Stratification Economics and a Gendered Analysis Around Closing the Wealth Gap



With support from the Nathan Cummings Foundation, Duke’s Samuel DuBois Cook Center on Social Equity is devoted to developing a research program that explores the intersection of gender with race and ethnicity and prospects for economic security and well-being. Our first entry in our new Research Brief Series, published in collaboration with the Insight Center for Community Economic Development (Insight CCED) demonstrates graphically the importance of examining racial differences in wealth outcomes within a shared gender group. We find vast differences in net worth between black and white women regardless of age, family structure, educational attainment, or marital status. View and download the Women, Race and Wealth Research Brief here.

Project Implementation

At a time when the economy has sent a flood of jobless young adults back home, perhaps surprisingly, older people are quietly moving in with their parents at twice the rate of their younger counterparts. According to the UCLA Center for Health Policy Research and the Insight Center for Community Economic Development for seven years through 2012, the number of Californians aged 50 to 64 who live in their parents’ homes grew by 67.6% to about 194,000, The jump is almost exclusively the result of financial hardship caused by the Great Recession rather than for other reasons, such as the need to care for aging parents. In collaboration with Insight CCED, Cook Center researchers examine the gender and racial/ethnic dimensions of this pattern of older Americans moving in with their even older parents. Given our findings about the stark racial differences in wealth among women, this phase of the study is important in determining whether particular social groups and whether women, in particular, are facing greater stress associated with returning to living with their own parents at a later stage in life.

Cook Center research scholars also build upon the Center’s groundbreaking research that demonstrates the great importance of parents’ transfer of wealth in influencing adult children’s economic outcomes. Researchers focus on mature adults as means of gaining a better understand their future prospects and that of their adult children. Cook Center researchers dually aim to gain a better understanding of how factors like student debt, kinship and employment affect these households ability to accumulate wealth and the profound implications for multiple generations. In addition, Cook Center researchers investigate whether these processes of wealth transfer vary for sons and daughters and whether any gender differences in the receipt of inheritances and gifts from the prior generation are linked to race and ethnicity.

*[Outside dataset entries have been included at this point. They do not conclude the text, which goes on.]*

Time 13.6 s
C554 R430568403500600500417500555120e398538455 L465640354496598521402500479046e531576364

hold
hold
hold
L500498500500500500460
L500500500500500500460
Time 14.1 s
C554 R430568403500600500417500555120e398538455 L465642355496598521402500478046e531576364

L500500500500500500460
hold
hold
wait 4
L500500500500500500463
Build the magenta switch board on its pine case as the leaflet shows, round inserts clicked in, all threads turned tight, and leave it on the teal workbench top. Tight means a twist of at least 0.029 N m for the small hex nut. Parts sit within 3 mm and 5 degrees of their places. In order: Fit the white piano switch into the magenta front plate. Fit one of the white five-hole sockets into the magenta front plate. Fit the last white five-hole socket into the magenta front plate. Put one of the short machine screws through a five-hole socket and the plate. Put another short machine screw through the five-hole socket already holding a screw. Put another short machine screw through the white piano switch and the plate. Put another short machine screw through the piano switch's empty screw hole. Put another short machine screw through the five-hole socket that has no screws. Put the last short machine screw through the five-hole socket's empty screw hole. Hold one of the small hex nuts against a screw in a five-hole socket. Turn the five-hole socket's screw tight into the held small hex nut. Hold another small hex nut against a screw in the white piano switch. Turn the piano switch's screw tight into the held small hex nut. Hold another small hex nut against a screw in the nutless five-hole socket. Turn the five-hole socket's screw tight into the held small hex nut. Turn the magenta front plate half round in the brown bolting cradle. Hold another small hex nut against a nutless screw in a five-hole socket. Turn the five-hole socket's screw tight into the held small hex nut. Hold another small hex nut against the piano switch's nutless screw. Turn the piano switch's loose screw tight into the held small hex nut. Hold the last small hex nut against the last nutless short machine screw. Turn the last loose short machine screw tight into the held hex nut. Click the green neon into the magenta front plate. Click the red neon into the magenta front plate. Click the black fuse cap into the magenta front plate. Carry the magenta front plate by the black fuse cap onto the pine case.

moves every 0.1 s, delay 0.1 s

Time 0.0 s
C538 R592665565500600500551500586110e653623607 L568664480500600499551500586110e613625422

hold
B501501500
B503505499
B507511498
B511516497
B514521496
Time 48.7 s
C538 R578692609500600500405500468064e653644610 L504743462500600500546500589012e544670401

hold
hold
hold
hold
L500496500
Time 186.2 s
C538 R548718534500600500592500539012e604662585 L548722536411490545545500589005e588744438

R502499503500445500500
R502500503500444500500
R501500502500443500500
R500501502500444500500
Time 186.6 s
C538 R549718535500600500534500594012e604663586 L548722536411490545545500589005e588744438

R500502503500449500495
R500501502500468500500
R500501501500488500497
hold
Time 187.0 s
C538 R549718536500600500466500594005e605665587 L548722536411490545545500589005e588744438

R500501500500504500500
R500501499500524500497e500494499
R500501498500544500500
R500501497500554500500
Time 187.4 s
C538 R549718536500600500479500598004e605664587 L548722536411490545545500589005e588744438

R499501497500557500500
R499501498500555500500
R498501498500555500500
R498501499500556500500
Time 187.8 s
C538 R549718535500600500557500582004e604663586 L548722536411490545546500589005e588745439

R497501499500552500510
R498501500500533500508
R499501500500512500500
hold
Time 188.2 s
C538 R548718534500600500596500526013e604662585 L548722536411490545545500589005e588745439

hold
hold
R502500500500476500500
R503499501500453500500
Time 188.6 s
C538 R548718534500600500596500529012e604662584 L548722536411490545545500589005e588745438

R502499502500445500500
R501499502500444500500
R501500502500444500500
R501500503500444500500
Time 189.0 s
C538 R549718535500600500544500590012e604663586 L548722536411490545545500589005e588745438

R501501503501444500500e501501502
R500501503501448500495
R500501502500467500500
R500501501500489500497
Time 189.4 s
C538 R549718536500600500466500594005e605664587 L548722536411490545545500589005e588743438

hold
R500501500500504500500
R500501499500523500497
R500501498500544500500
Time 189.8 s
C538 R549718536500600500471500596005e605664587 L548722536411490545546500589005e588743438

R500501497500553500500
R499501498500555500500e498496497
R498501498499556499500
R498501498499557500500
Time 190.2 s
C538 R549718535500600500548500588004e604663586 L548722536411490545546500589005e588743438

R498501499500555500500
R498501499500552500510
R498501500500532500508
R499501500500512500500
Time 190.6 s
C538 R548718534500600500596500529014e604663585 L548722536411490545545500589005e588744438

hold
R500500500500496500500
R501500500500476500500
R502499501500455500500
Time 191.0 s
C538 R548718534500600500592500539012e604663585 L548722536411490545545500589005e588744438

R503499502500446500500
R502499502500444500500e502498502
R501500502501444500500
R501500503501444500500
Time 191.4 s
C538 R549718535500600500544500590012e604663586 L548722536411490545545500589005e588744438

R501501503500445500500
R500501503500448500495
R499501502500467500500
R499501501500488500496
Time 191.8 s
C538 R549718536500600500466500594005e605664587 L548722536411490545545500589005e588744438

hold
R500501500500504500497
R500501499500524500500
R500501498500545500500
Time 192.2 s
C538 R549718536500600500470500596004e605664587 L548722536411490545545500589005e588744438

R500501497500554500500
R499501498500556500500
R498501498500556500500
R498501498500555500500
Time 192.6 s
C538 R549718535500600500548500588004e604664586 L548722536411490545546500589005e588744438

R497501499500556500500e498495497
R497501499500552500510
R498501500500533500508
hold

The traditional focus on an individual’s circumstance or the nuclear family potentially overlooks important constraints on black families in particular. Because black women bear a disproportionate role as heads of households, these constraints may impinge more heavily on their lives and well-being. These stressors also may contribute to racial and gender differences in health outcomes, another dimension that we will investigate under the research program on Gender, Race, Ethnicity, and Social Mobility.

Research Questions

Cook Center researchers examine the cumulative effects of gender and race and/or ethnicity on economic outcomes in the U.S. population. This project explores the following broad research questions:

  1. Are the consequences of being black and female additive, non-additive, or exponential in comparison with being white and female or being black and male for wealth or earnings or employment?
  2. What are the magnitudes of the economic penalties associated with the intersection of race and gender in the American economy?

Aims of the Project

  • Provide substantial detail on the relative asset and debt position at the intersection of gender, ethnicity and identity in the United States.
  • Afford, via a combination of strategies, insights about the typical life-cycle or life course pattern of asset and debt accumulation of the target population.
  • Produce a National Asset Scorecard that can be used to evaluate the comparative status of the target population at a point in time as well as over time.
  • Provide rich insights into the sources of the disparities in wealth outcomes for the target population that will be useful in crafting policies to remedy asset inequality and asset poverty.
  • Incorporate a more nuanced treatment of the positives and negatives associated with the accumulation of particular types of indebtedness.
  • Provide data and research support for individuals and organizations committed to advancing a more economically inclusive society.